As shown in Tables 2 and 3, when the RNA-seq gene expression data were used to diagnose renal cell carcinoma, the genome similarity matrix based on Jaccard similarity was used for genome tagging, and when the random forest model was used, it had a very good classification performance. In experiments using microarray data to predict recurrence of breast cancer, as shown in Tables 4 and 5, the recommended genes were measured using a similarity based on Kulczynski-2. When using the SVM model, we get the best performance.
5. Conclusion and Future Tasks
This study seeks to resolve issues in data overflow and data set size, both of which hinder analysis of biological data, by applying a recommender system fusion technology to the discovery of genomic markers for cancer diagnosis and prognosis prediction. First, to integrate information more effectively than in existing gene-based collaborative filtering methods, this article recommends genes by class for integration. Second, using the recommended genomic markers, during the performance evaluation, a classification and prediction model using machine learning was constructed. By applying this model to renal cell carcinoma stage diagnosis, classification performance was found to have improved compared with when existing correlation-based feature selection methods are used. Finally, when using the method proposed in this study, the number of gene signatures used for classification prediction was reduced from 16,383 to 171 in renal cell carcinoma stage prediction data. In data predicting breast cancer recurrence, 24,481 genes were reduced to 128 genes. The data used in this study are RNA-seq and microarray data. In the future, results can be made more precise by applying a wider range of data such as gene mutation data, clinical trial data, and epidemiologic data.
In this study, we used collaborative filtering based on three similarities to create different feature sets for each of the recommended genes. In addition to this method, it is expected that using the recommended gene crossover in the three methods will improve performance.
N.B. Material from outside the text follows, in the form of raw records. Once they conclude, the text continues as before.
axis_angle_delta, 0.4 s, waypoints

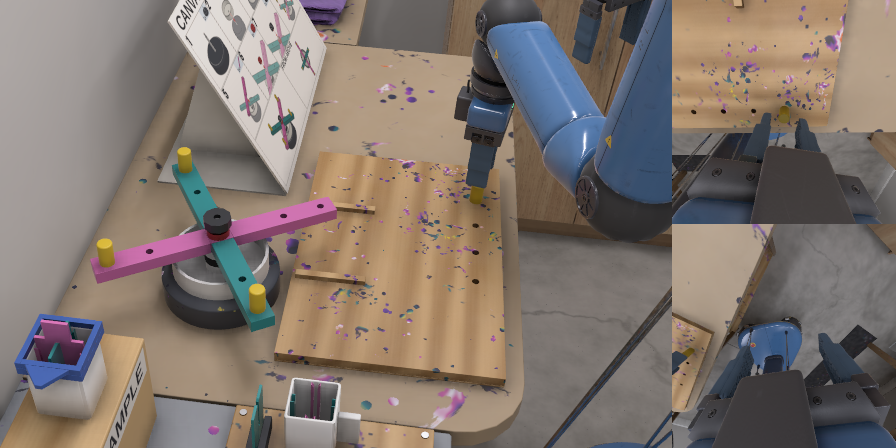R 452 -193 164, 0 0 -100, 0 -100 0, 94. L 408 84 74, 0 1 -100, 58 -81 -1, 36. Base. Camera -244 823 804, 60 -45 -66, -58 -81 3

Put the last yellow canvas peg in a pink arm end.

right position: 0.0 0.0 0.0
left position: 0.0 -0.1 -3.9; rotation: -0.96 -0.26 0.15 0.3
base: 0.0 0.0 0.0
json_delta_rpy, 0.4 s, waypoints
The number of genetic markers found in this study exceeded 100. However, because the classification accuracy is higher than the classification accuracy previously obtained using the same data study, if the genes that were not found in previous studies are identified, an interesting analysis is expected to be obtained.
Footnotes
Acknowledgments
This research was supported by Basic Science Research Program through the National Research Foundation of Korea (NRF) funded by the Ministry of Education (Grant No. 2018R1D1A1B07048790).
Author Disclosure Statement
The authors declare there are no competing financial interests.